Burning petitions to the gods is a common Daoist practice. As seen in Bored in Heaven, petitions and spirit money are constantly being burned on the streets of Putian.[4] These petitions are used in order for people to communicate with the gods. Daoists write prayers or messages onto the petitions and burn them in order to “send” them to the Gods.[5]This is a common practice within Daoist culture, whereas in Buddhism there is more of a presentation of petitions.[6] In this clip it shows a wheelbarrow filled with petitions being taken to the next location in order to be burned for the gods. People would likely come out of their homes and give their petitions to the procession in order for them to be taken to the next location where they will then be burned.

Finally, another piece of the procession that can be seen in this procession is the appearance of the Lord of The Three in One. He can be seen being carried on a sedan chair during the procession. The significance of this celestial being, is that he originated within the fujian province. According to Kenneth Deans book, Lord of the Three in One: the Spread of a Cult in Southeast China, Dean explains the spread of the Lord of the Three in One and his teachings throughout the land of the Fujian province. This helps to show the uniqueness of this specific procession, and the types of gods that they praise in this area of China.

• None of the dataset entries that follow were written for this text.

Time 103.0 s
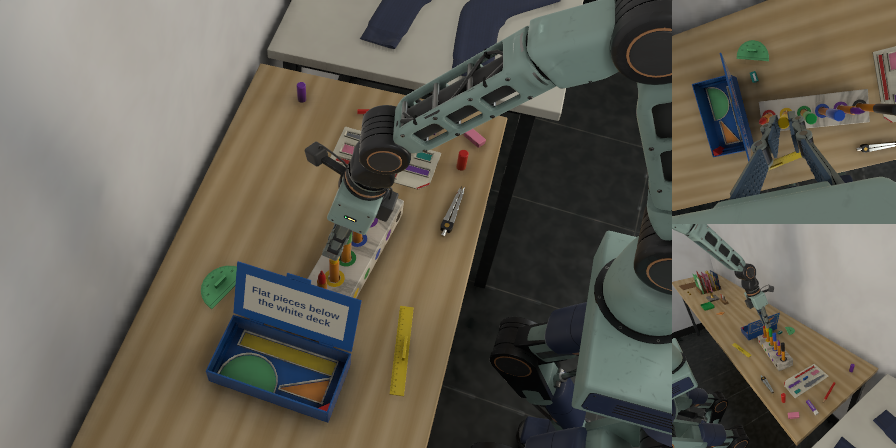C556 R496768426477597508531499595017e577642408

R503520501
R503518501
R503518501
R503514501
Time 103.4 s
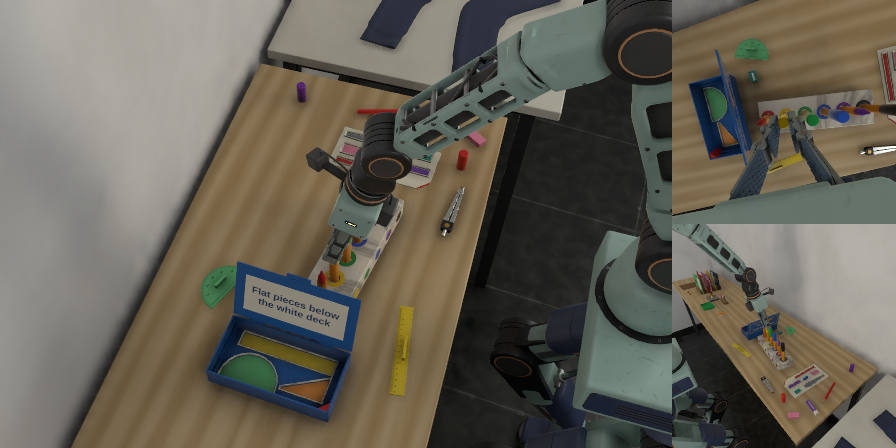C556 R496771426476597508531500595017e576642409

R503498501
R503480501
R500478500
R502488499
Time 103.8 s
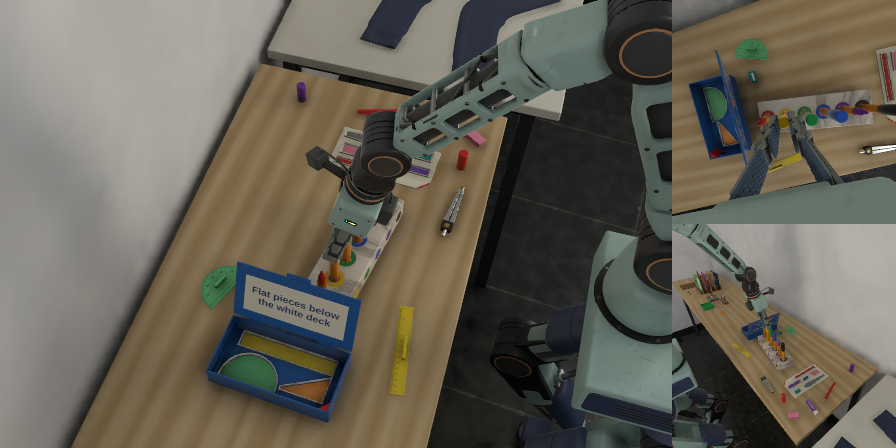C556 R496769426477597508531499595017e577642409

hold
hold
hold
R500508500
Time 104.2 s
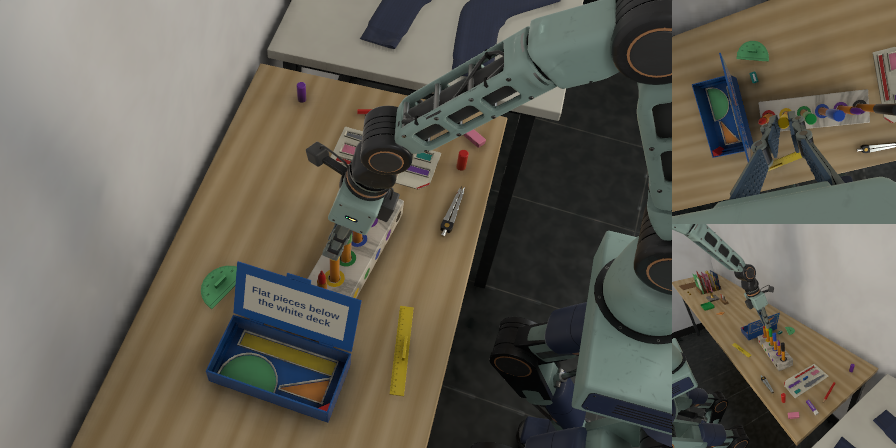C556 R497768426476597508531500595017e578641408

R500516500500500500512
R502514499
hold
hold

As Dean puts it, the Lord of the Three in One has grown to have great support within this land[7], and from Dean’s study this procession shows that this is true.

The deity processions are a widely practiced tradition within the Chinese religious landscape used to celebrate the gods and other celestial beings. As seen in Caldwell’s film clip of a deity procession in Fujian Province, these processions often consist of multiple deities in order to present offerings for holidays, such as a god’s birthday, to prevent illness or misfortunes in a community, or even funerals for community members[8]. The deity procession seen in this clip exhibits multiple traditions that are consistent with Daoist practices, such as burning petitions and chanting ritual rites. As Harry Caldwell witnessed this deity procession, it was likely easy to draw a clear contrast between the Chinese religious practices and the worship of Christian God. For one, this village in Fujian portrayed several different gods and entities, rather than just one, and included multiple demons. As for Caldwell’s mission in the region, he likely used this deity procession as an example for why he desperately needed to spread Christianity in order to save the people of Fujian.


[1] Shaher, Meir and Robert P. Weller. “Introduction: Gods and Society in China.”1-36.

[2] Dean, Kenneth. “Funerals in Fujian.”

[3] Dean, Kenneth and Cora Dean, dirs. Bored in Heaven.

[4] Dean, Kenneth and Cora Dean.

[5] Katz, Paul R. “Festivals and the Recreation of Identity in South China: 67–85.

[6] Dean, Kenneth. Taoist Ritual and Popular Cults of Southeast China.

[7] Dean , Kenneth. Lord of the Three in One: the Spread of a Cult in Southeast China.

[8] Szonyi, Michael. “The Illusion of Standardizing the Gods: The Cult of the Five Emperors in Late Imperial China.” 13-15.

Bibliography

Dean, Kenneth and Cora Dean, dirs. Bored in Heaven. Montreal: Kenneth Dean, 2010.

Dean, Kenneth. “Funerals in Fujian.” Cahiers d’Extrême-Asie 4, no. 1 (1988): 19–78.

Dean, Kenneth. Lord of the Three in One: the Spread of a Cult in Southeast China. Princeton, NJ: Princeton University Press, 1998.

Dean, Kenneth. Taoist Ritual and Popular Cults of Southeast China. Princeton, NJ: Princeton University Press, 1993.

Katz, Paul R. “Festivals and the Recreation of Identity in South China: A Case Study of Processions and Expulsion Rites in Pucheng Zhejiang.” Journal of Ritual Studies 19, no. 1 (2005): 67–85.

Shahar, Meir and Robert P. Weller. “Introduction: Gods and Society in China.” In Unruly Gods: Divinity and Society in China, edited by Meir Shahar and Robert P. Weller, 1-36. Honolulu: University of Hawaii Press, 1996.

Szonyi, Michael. “The Illusion of Standardizing the Gods: The Cult of the Five Emperors in Late Imperial China.” Journal of Asian Studies 56, no. 1 (1997): 113-35.